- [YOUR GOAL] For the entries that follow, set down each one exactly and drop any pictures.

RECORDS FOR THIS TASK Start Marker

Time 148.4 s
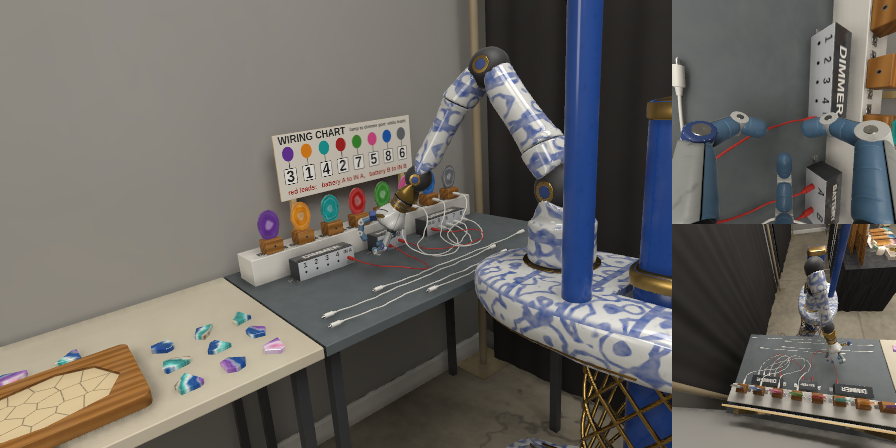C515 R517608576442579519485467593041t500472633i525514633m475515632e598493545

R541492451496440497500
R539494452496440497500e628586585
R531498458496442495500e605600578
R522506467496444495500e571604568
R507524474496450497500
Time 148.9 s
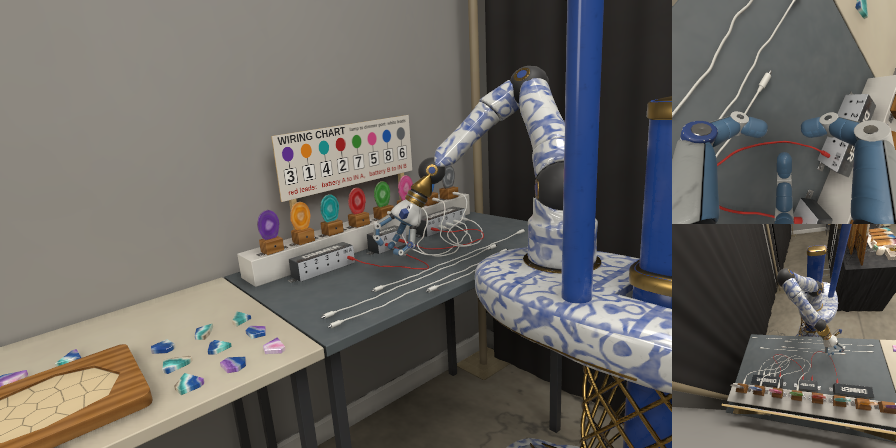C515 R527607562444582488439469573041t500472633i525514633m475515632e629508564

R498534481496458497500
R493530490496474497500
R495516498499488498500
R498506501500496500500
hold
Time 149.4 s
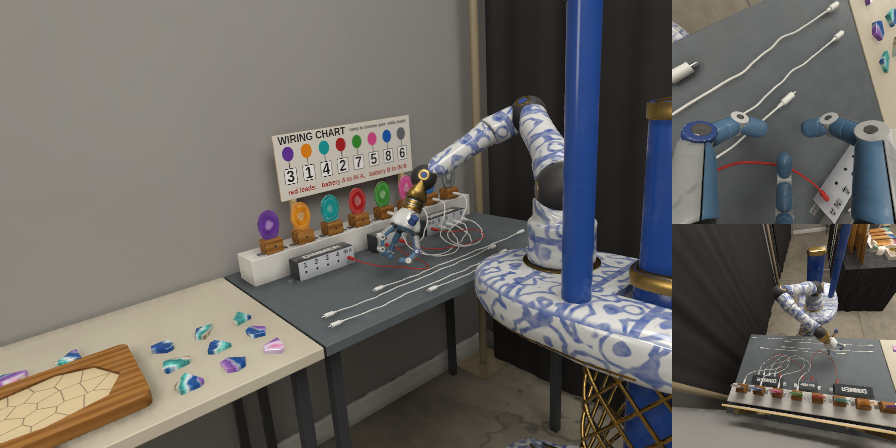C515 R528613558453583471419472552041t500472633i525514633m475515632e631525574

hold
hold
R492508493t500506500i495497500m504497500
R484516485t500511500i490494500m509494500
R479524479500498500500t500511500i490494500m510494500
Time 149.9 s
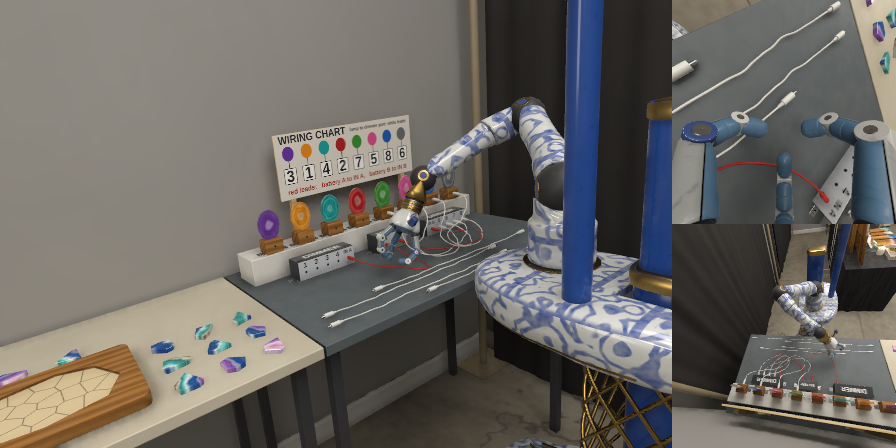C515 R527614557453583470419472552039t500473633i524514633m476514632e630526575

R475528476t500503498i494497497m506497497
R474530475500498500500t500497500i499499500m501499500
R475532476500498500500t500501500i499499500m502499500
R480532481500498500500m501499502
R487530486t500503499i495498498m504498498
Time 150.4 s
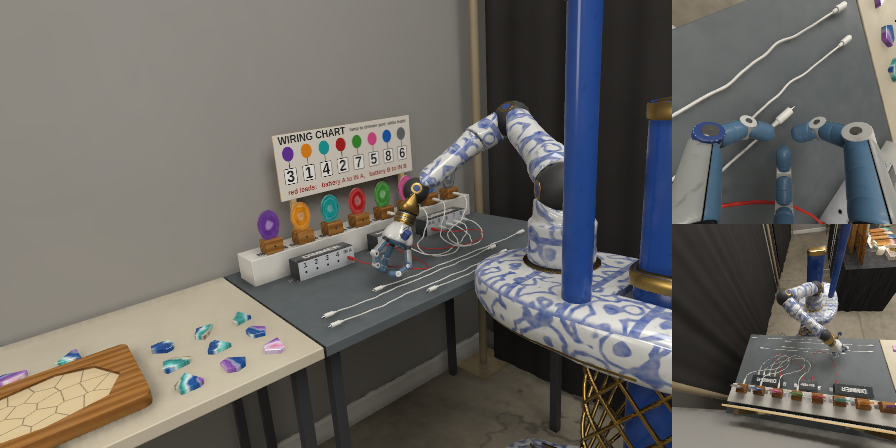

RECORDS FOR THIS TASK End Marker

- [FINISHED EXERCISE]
Time 148.4 s
C515 R517608576442579519485467593041t500472633i525514633m475515632e598493545

R541492451496440497500
R539494452496440497500e628586585
R531498458496442495500e605600578
R522506467496444495500e571604568
R507524474496450497500
Time 148.9 s
C515 R527607562444582488439469573041t500472633i525514633m475515632e629508564

R498534481496458497500
R493530490496474497500
R495516498499488498500
R498506501500496500500
hold
Time 149.4 s
C515 R528613558453583471419472552041t500472633i525514633m475515632e631525574

hold
hold
R492508493t500506500i495497500m504497500
R484516485t500511500i490494500m509494500
R479524479500498500500t500511500i490494500m510494500
Time 149.9 s
C515 R527614557453583470419472552039t500473633i524514633m476514632e630526575

R475528476t500503498i494497497m506497497
R474530475500498500500t500497500i499499500m501499500
R475532476500498500500t500501500i499499500m502499500
R480532481500498500500m501499502
R487530486t500503499i495498498m504498498
Time 150.4 s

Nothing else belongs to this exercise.